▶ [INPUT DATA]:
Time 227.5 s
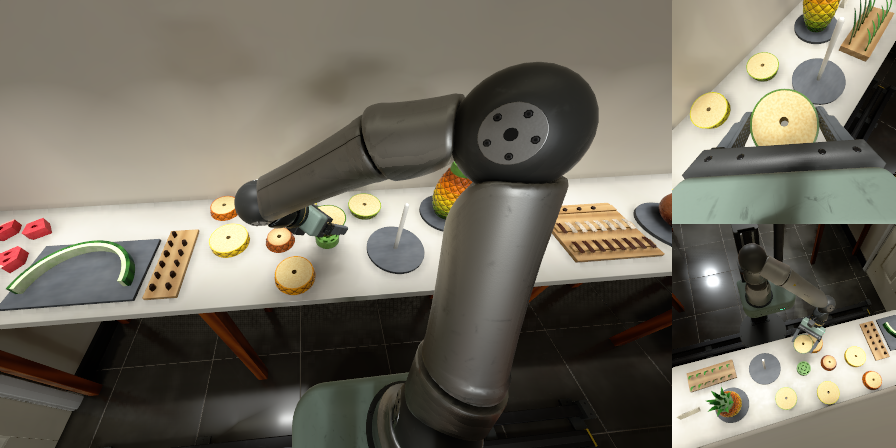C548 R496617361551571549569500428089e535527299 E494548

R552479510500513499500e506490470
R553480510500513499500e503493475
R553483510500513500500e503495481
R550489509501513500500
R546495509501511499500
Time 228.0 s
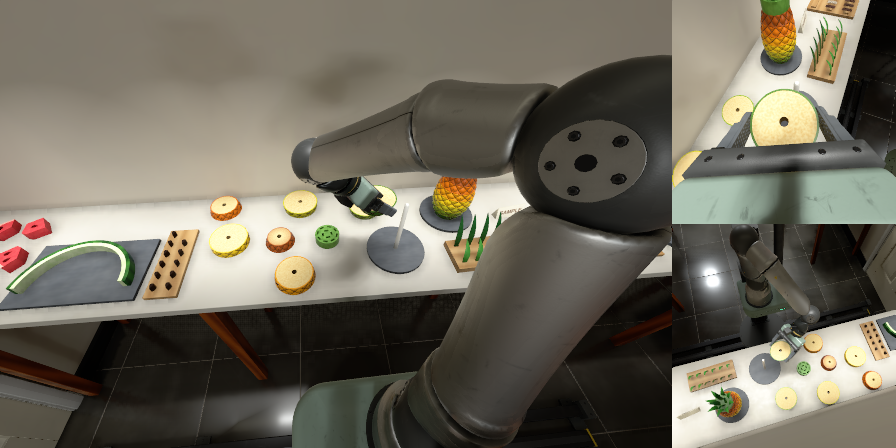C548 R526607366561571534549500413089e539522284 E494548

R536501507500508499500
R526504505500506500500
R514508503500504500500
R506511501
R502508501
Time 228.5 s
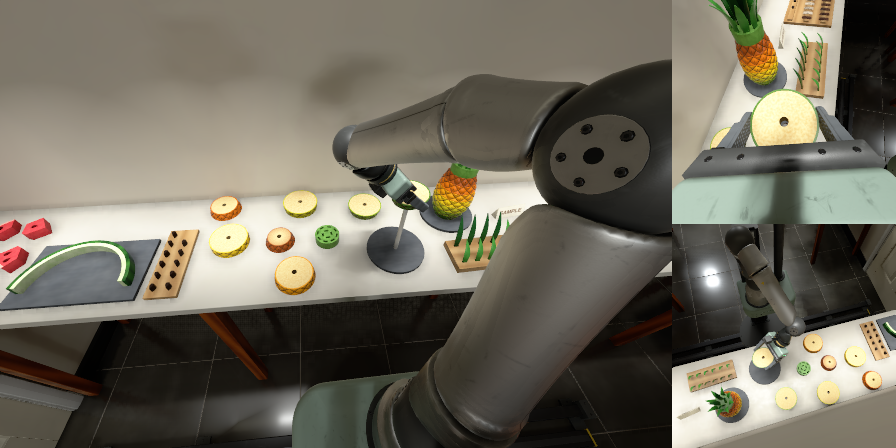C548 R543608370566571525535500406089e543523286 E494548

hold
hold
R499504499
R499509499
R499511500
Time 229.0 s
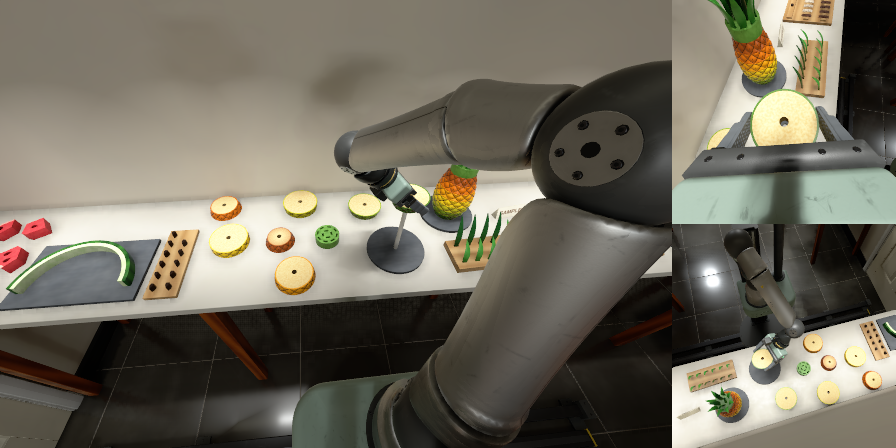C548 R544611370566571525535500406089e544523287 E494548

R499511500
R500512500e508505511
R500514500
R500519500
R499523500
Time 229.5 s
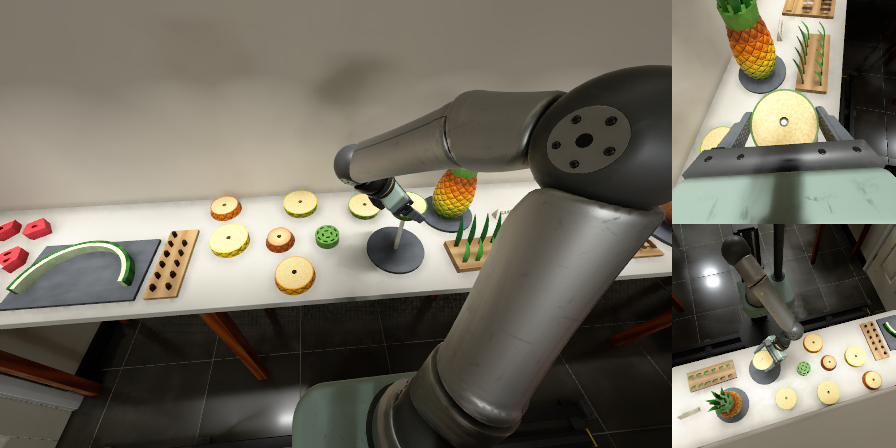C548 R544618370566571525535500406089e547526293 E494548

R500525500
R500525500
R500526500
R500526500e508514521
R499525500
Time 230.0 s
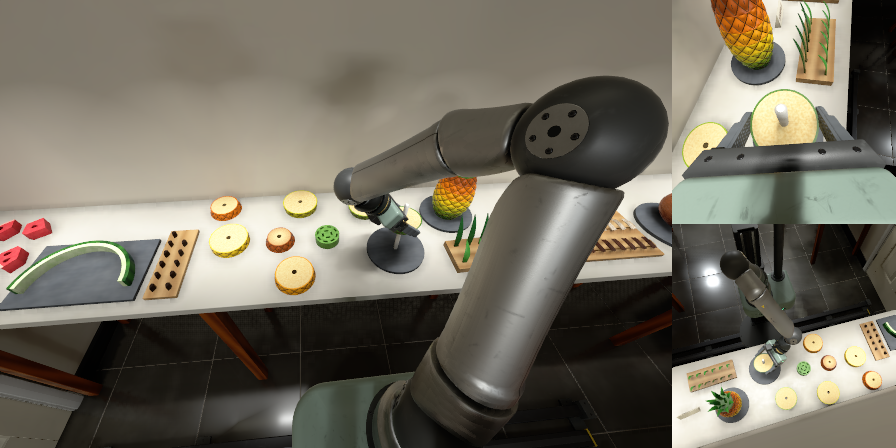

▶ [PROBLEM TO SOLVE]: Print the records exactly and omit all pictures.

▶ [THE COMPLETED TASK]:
Time 227.5 s
C548 R496617361551571549569500428089e535527299 E494548

R552479510500513499500e506490470
R553480510500513499500e503493475
R553483510500513500500e503495481
R550489509501513500500
R546495509501511499500
Time 228.0 s
C548 R526607366561571534549500413089e539522284 E494548

R536501507500508499500
R526504505500506500500
R514508503500504500500
R506511501
R502508501
Time 228.5 s
C548 R543608370566571525535500406089e543523286 E494548

hold
hold
R499504499
R499509499
R499511500
Time 229.0 s
C548 R544611370566571525535500406089e544523287 E494548

R499511500
R500512500e508505511
R500514500
R500519500
R499523500
Time 229.5 s
C548 R544618370566571525535500406089e547526293 E494548

R500525500
R500525500
R500526500
R500526500e508514521
R499525500
Time 230.0 s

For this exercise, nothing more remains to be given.